Monday, May 4, 2009

Donato "Danny" Angiulo, part of notorious mob family, dies

Former New England Mafia capo regime Donato "Danny" Angiulo, who was part of a powerful mob family that ruled Boston's underworld from the 1960s through the mid-1980s, died Sunday night at Beth Israel Deaconess Medical Center after a long illness. He was 86.
His brother, Gennaro "Jerry'' Angiulo, was the underboss of the Patriarca crime family until an FBI bug planted in his North End headquarters in 1981 captured conversations about murder, extortion, illegal gambling, and loansharking that led to Boston's first sensational Mafia trial and the end of the Angiulos' reign.
In 1986, a federal jury convicted Donato Angiulo and his brothers, Gennaro and Francesco, who was the mob's accountant, of racketeering charges, and a third brother, Michele, of illegal gambling.
An Angiulo associate was caught on FBI tapes boasting that South Boston crime boss James "Whitey" Bulger and his sidekick, Stephen "The Rifleman" Flemmi were friends of the Mafia and would kill for them. More than a decade later it was revealed that Bulger and Flemmi were longtime FBI informants who had provided information about the interior of Angiulo's headquarters that assisted agents in planting the bug.
Donato Angiulo's nickname was "Smiley," but prosecutors alleged during his trial that he had a fierce reputation on the street and served as a capo regime, running a crew of Mafia soldiers. He was sentenced to 20 years in prison for racketeering, gambling and loansharking. He was freed from federal prison in 1997, after serving 11 years, and returned to his Medford home.
"He was a great family man and a very decent guy,'' said Boston attorney Anthony Cardinale, who represented Donato Angiulo's brother, Gennaro, during the eight-month federal racketeering trial.
Cardinale recounted that he had been stricken by a virus and hospitalized just before final arguments were about to get underway in the trial.

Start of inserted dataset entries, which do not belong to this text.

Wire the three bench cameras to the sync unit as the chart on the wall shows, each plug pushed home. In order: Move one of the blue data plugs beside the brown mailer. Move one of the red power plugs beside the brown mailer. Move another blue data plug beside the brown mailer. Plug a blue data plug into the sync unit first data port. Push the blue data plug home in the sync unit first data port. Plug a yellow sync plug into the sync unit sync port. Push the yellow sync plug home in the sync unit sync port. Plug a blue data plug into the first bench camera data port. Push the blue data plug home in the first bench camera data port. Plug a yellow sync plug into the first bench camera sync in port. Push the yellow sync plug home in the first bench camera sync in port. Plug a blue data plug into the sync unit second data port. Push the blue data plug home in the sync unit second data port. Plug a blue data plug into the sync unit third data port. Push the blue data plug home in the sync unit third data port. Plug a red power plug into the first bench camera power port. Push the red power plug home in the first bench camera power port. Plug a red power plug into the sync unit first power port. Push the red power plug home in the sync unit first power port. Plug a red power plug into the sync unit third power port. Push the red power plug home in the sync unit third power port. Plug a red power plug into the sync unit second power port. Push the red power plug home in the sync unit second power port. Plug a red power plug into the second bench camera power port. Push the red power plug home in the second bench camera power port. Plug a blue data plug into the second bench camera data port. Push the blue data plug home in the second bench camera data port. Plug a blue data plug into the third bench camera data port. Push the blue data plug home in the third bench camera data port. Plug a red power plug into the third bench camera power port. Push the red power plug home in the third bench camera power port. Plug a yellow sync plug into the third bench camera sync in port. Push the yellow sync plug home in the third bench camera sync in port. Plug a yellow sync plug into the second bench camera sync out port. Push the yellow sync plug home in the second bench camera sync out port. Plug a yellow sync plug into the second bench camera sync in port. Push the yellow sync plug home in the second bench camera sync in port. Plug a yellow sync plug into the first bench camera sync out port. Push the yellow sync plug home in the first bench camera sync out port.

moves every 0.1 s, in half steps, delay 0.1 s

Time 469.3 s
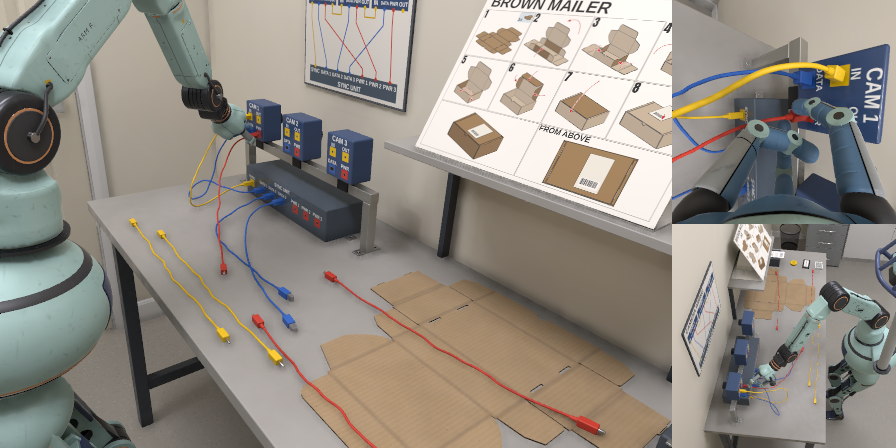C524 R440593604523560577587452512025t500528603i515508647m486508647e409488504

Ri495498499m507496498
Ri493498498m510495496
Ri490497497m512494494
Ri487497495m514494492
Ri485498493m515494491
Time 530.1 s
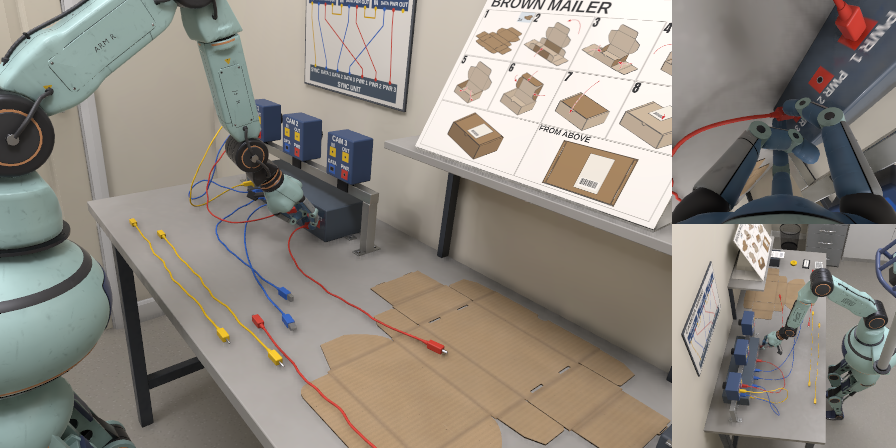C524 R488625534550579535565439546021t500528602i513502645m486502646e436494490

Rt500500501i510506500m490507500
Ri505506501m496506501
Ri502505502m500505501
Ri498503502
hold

"I remember waking up in the hospital and there was Danny, just sitting there...he had come to the hospital and sat there to see how I was,'' Cardinale said. "That was typical of the kind of guy he was."
Before Donato Angiulo became ill and was hospitalized, he often was spotted in the North End, having lunch. He was the son of Sicilian immigrants, who ran a North End grocery store, and was raised on Prince Street with five brothers and a sister.
The Dello Russo Funeral Home in Medford confirmed today that it is handling arrangements for Donato Angiulo and said visiting hours will be Thursday from 4 to 8 pm. at the funeral home. A Mass is scheduled for Friday at 11 a.m. at St. Leonard Church in Boston's North End.